Part of what has made it difficult and slow to make and test such self-driving cars is the prohibitive cost of essential parts. In particular, the LIDAR or Light Detection and Ranging, the sensors responsible for letting the car "see" everything around it, would cost $75,000. Krafcik now proudly boasts that they were able to bring that down by more than 90%, around less than $7,500. And the cheaper these cars are to make, the cheaper they will be to sell in the long run.

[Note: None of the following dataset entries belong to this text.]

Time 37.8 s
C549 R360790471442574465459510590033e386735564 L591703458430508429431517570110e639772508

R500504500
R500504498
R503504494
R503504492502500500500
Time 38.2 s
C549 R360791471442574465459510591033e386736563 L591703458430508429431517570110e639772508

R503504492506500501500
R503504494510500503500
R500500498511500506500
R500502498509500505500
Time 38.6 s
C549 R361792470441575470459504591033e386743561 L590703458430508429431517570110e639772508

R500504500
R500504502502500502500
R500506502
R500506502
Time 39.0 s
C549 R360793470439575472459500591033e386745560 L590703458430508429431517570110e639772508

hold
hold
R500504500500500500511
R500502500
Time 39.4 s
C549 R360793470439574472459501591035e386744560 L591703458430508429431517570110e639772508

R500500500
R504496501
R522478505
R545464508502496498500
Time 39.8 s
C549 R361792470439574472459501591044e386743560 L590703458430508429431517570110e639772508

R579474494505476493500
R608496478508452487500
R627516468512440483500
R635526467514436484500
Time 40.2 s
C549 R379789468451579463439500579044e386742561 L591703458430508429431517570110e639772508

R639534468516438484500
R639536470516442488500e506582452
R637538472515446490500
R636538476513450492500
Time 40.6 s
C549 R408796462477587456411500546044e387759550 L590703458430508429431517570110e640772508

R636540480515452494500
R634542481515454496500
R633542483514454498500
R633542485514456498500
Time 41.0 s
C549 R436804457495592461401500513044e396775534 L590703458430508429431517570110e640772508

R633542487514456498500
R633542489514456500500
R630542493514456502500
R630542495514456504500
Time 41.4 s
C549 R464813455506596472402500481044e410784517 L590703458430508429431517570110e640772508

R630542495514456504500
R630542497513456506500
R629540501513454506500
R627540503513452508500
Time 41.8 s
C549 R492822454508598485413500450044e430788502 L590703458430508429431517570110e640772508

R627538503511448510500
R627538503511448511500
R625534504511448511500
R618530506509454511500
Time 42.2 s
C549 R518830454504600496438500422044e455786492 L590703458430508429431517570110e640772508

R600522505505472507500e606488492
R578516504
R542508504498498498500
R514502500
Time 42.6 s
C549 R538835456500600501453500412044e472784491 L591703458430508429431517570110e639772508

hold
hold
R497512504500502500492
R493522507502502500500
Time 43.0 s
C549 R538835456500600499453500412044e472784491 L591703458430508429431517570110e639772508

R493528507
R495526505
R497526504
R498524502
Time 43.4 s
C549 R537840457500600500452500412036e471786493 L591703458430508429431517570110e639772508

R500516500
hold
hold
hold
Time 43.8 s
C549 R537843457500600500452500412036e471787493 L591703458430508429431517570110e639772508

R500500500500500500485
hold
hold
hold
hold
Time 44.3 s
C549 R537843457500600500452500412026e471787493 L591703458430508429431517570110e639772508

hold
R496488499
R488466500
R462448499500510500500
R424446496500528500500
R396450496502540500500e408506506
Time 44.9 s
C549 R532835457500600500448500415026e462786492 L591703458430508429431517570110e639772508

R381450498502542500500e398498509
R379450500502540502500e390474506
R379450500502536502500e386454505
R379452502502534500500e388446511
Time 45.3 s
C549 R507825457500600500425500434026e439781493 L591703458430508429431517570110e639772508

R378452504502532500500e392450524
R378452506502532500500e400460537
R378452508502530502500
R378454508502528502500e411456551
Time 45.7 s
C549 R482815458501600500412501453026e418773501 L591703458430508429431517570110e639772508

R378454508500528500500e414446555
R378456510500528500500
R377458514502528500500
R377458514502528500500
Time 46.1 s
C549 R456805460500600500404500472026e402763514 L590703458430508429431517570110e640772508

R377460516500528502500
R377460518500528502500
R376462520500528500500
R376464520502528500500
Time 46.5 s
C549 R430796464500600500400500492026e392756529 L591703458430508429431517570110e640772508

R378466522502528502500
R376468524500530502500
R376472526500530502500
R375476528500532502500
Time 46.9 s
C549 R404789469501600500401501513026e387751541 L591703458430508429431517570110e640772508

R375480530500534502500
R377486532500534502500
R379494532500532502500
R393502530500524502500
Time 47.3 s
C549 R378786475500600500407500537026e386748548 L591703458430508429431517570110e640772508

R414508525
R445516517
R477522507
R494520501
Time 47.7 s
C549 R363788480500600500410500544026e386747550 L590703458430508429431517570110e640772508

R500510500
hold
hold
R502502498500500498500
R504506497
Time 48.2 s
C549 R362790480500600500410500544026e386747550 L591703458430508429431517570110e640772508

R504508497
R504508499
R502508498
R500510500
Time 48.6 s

Cheaper isn't the only thing Waymo is boasting about in Detroit. The company is confident that, over all, its self-driving technology has quadrupled its performance compared to just last year. It is a product of improvements in software that guided improvements, and cost savings, in hardware, which, in turn, paved the way for advancements in software again. Waymo is so confident about the capabilities of its modded Pacifica minivans that it predicts it will be able to pass the 3 million mile mark of tests by May. It currently already has 2.5 million miles on record.

But even more ambitious is Waymo's outlook that, by the end of the year, its self-driving technology could already be in the public's hands. Or at least in commercial services, particularly ride hailing. Of course, it's a generous outlook as it still has to actually start public road tests, which aren't scheduled until the end of this month.

Other car makers, however, are more cautious than Waymo, both in the scope of the self-driving technology but even more on the timeline. It's going to take a while, they say, for that fantasy no-hands, relaxing drive to come true. Technology just isn't there yet, though it's definitely much improved.